Drawing on insights from senior Alibaba technical expert Jiandu, this article introduces the CAP theorem and outlines how the above-mentioned algorithms are applied to distributed systems to better balance availability, consistency, and partition tolerance.
Distributed systems are systems of components that are located on different networked computers and communicate and coordinate their actions by passing messages to each other. Within these systems, consistency is a status where all nodes (or components) can access the latest version of data, which is easy to implement in a stand-alone scenario by using shared memory and locks.
Nevertheless, there are two major limitations to data storage in a stand-alone machine. Firstly, stand-alone machine failure leads to the entire system being unavailable. Secondly, system throughput is limited by the computing power of the stand-alone machine.
These two restrictions, however, can be overcome by using multiple machines to store multiple copies of the data. In this scenario, the client responsible for the update simultaneously updates multiple copies of the data. This then raises the potential problem of the network between multiple machines not being able to connect. If that is the case, the client responsible for updating would not be able to connect to multiple machines at once, making it impossible to ensure that the latest version of the data could be read on all clients.
To illustrate this, let’s take the example shown below with three clients and two servers. Client A is responsible for updating data. To ensure that the data on Server 1 and Server 2 are consistent, Client A sends the write of X=1 to Server 1 and Server 2 simultaneously. But when a network partition (an unavailable network) occurs between Client A and Server 2, if the write of X=1 on Server 1 is successful, then Client B and Client C will read inconsistent values of X from Server 1 and Server 2. To maintain the consistency of the X value, the write of X=1 must fail on both Server 1 and Server 2. This type of scenario is incorporated into the CAP theorem, which states that under the premise of tolerating network partitions, either the consistency of data or the availability of write operations must be sacrificed.
To solve this problem, one option would be for Client C to read and use the X values and version information on Server 1 and Server 2 simultaneously, as shown in the figure below. However, network partitioning may also occur between Client C and Server 1, which essentially sacrifices read availability for write availability and still does not break the scope of the CAP theorem.
The core idea behind the CAP theorem is that network-based data sharing systems can only provide two of the following three guarantees:
· Consistency (All nodes read the latest version of data)
· Availability (Data is highly available)
· Partition tolerance (Network partitioning is tolerated and the network is unavailable between partitions)

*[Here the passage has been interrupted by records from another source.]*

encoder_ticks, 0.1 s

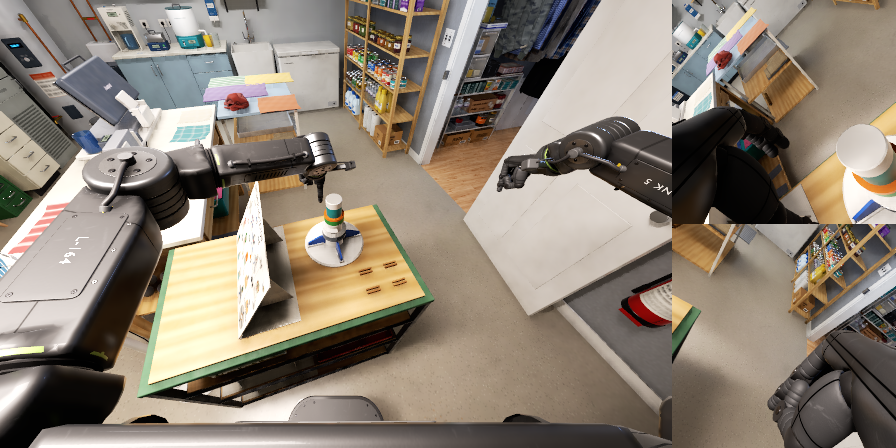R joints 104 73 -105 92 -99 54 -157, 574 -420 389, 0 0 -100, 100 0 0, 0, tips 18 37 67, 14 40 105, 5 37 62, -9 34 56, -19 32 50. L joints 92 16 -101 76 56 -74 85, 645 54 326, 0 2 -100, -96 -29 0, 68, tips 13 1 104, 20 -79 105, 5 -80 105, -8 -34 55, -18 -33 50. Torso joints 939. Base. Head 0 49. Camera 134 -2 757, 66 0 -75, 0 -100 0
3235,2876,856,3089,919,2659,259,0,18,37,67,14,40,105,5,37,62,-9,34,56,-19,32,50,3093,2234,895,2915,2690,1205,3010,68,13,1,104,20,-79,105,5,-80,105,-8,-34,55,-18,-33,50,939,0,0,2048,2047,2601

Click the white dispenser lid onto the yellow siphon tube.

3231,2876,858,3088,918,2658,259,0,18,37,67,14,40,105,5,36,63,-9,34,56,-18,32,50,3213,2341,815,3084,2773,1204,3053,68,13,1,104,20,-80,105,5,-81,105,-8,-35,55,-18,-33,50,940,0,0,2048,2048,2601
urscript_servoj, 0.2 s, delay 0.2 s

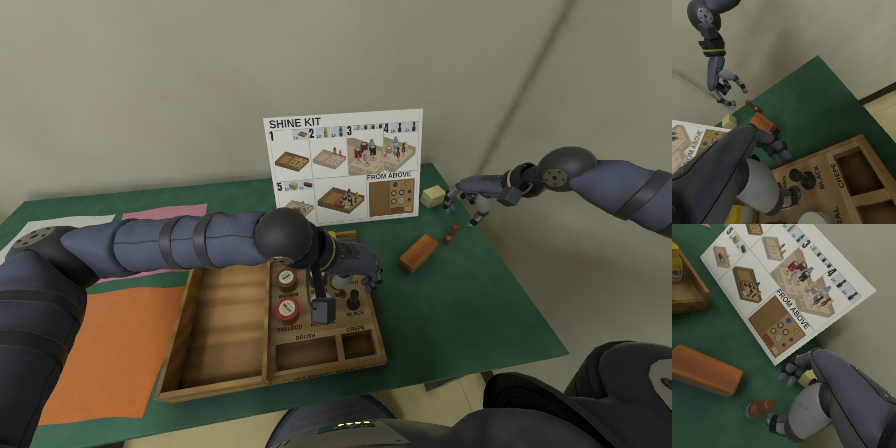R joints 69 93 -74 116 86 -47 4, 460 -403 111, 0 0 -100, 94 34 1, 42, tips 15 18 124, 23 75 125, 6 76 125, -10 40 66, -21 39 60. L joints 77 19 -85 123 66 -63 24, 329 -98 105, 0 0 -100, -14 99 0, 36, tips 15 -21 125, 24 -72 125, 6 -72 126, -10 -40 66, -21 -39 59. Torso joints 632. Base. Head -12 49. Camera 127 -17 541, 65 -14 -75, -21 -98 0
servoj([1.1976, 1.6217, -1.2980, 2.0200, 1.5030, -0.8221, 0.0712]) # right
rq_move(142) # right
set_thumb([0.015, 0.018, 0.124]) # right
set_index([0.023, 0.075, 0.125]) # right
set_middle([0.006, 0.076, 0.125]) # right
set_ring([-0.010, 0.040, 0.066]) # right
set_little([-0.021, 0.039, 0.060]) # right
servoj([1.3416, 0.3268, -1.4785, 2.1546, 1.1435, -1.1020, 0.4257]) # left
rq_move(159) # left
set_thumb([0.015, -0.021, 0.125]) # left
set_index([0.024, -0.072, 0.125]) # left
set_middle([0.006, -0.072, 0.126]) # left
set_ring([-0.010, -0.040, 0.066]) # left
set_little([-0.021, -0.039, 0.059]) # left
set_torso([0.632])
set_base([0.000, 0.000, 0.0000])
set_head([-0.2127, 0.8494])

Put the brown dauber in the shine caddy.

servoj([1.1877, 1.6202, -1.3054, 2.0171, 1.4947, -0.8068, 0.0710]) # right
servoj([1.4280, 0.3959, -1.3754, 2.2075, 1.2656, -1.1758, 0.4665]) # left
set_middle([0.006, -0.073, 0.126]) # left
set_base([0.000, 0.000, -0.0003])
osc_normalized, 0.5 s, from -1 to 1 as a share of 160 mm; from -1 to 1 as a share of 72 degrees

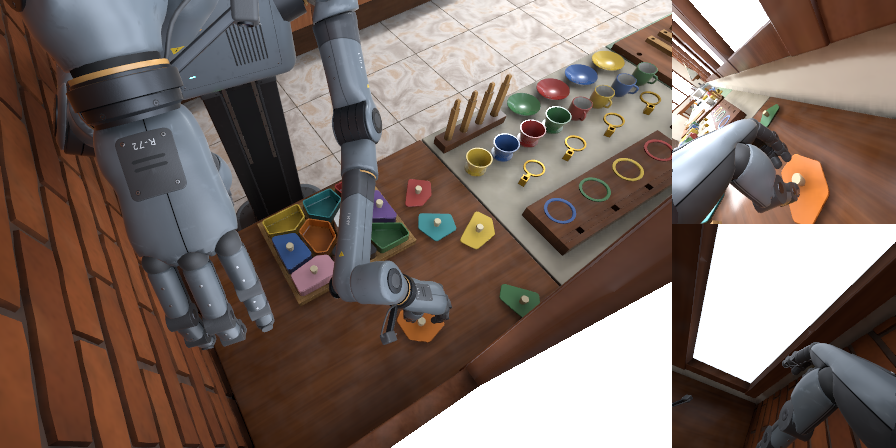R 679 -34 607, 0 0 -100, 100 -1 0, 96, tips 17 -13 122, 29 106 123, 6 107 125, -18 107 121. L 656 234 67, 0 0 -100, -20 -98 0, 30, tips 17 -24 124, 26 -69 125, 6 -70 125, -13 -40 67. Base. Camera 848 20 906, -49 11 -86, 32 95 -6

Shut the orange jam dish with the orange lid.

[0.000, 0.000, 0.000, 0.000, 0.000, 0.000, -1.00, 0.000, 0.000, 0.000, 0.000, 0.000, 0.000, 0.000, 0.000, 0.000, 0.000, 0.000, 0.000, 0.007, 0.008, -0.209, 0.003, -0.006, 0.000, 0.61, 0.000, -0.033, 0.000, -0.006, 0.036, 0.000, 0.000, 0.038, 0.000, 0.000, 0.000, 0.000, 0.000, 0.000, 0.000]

For large-scale distributed systems, network partitioning is a reality that must be tolerated and so the only real choice is between availability and consistency. The CAP theorem seems to define a pessimistic ending for distributed systems, where popular distributed systems are seemingly judged according to the theory. For example, HBase is considered to be a CP system, while Cassandra is considered to be an AP system.
The CAP theorem asserts that data in a distributed system cannot achieve availability and consistency simultaneously. However, in a system, there are often many types of data. Some data (for example, the balance of a bank account) requires strong consistency, while other data (for example, the total number of accounts in a bank) does not. Therefore, generally, the theorem is used to divide the whole system. The Alibaba team nevertheless sees the value of the CAP theorem as a guide to taking into consideration the characteristics of various data when designing a distributed system. It is also useful when carefully choosing between availability or consistency for the data when there’s a small probability that network partitioning occurs.
Another misunderstanding of the CAP theorem concerns the choosing of one issue without optimizing the other issues when designing a system. The range of the values of availability and consistency is not only 0 and 1. The value of availability can be defined as a continuous interval between 0 to 100%, while consistency can be divided into multiple different levels, such as strong consistency, weak consistency, read and write consistency, and final consistency. To be more precise, what the CAP theorem defines is that under the condition of partition tolerance, “strong consistency” and “ultimate availability” cannot be achieved simultaneously.
(Note: “Ultimate availability” is used here instead of “100% availability”, as a distributed system composed of multiple servers is less than 100% available even if consistency is not considered. If the availability of a single server is P, then the ultimate availability of n servers is . This formula means that a system is considered available as long as one or more servers are available.)
Although it is impossible to achieve strong consistency and ultimate availability simultaneously, one of them can be selected according to the data type to optimize the other one. The Paxos protocol is an algorithm that optimizes availability under the premise of ensuring strong consistency.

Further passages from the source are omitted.